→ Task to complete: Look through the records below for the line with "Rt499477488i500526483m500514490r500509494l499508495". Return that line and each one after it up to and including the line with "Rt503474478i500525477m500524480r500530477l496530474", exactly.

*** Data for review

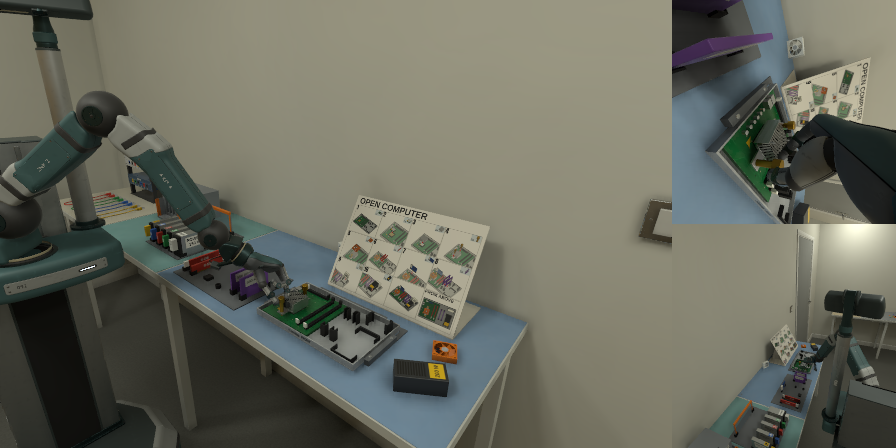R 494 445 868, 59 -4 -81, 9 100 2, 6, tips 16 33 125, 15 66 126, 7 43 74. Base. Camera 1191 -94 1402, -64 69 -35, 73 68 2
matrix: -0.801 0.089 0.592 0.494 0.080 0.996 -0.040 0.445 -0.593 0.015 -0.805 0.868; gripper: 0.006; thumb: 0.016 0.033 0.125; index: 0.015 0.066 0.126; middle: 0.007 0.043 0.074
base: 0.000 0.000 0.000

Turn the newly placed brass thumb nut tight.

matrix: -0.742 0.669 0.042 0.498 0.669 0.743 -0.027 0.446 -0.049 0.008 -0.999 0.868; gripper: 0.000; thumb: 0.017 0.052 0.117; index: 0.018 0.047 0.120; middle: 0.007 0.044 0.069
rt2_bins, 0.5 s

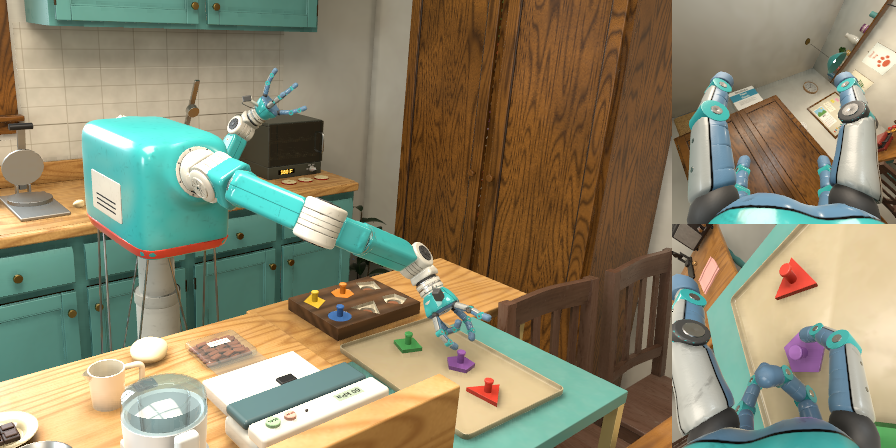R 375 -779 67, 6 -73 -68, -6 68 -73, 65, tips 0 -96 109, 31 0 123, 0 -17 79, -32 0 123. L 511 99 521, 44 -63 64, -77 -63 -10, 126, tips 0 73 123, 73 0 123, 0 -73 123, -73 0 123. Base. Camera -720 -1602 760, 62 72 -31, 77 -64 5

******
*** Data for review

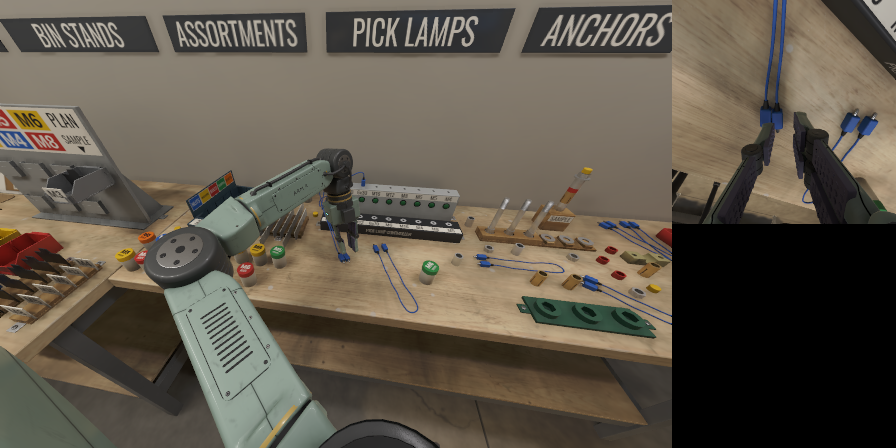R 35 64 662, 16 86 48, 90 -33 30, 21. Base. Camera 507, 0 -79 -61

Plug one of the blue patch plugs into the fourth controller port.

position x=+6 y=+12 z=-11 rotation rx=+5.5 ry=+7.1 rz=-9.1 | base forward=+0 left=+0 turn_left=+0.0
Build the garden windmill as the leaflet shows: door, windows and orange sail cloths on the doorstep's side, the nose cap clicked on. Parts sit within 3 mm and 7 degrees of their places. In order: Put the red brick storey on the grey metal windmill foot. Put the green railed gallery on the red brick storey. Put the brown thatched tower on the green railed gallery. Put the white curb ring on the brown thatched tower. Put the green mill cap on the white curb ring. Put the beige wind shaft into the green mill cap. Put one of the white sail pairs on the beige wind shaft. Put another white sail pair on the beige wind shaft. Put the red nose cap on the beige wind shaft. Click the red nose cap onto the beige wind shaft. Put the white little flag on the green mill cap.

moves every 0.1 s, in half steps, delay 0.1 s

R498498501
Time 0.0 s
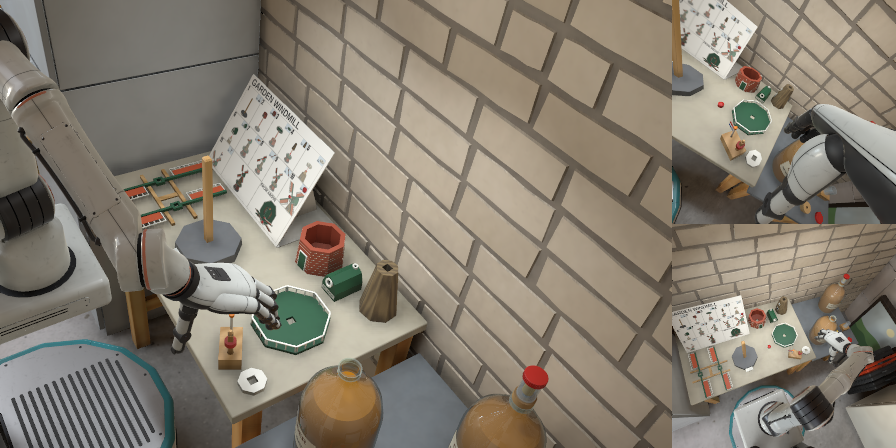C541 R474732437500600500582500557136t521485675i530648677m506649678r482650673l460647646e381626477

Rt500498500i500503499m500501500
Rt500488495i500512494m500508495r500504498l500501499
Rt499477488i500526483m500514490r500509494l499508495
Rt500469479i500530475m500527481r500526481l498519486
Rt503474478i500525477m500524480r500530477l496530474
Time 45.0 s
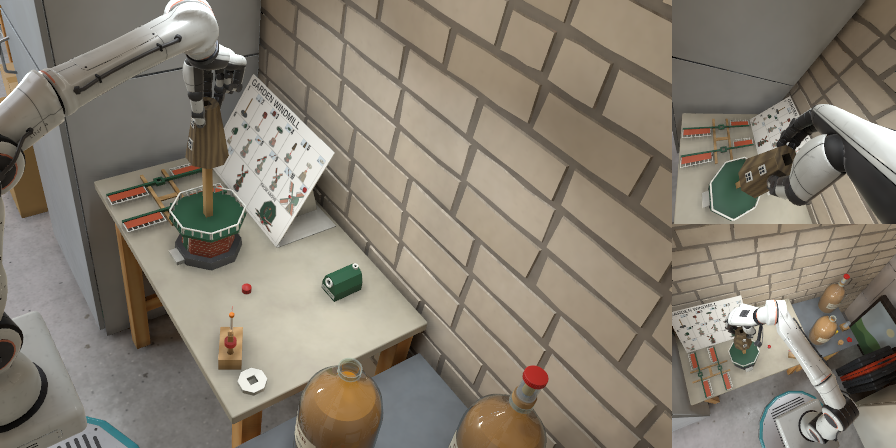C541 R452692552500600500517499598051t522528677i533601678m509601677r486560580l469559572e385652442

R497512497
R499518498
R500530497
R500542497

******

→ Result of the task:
Rt499477488i500526483m500514490r500509494l499508495
Rt500469479i500530475m500527481r500526481l498519486
Rt503474478i500525477m500524480r500530477l496530474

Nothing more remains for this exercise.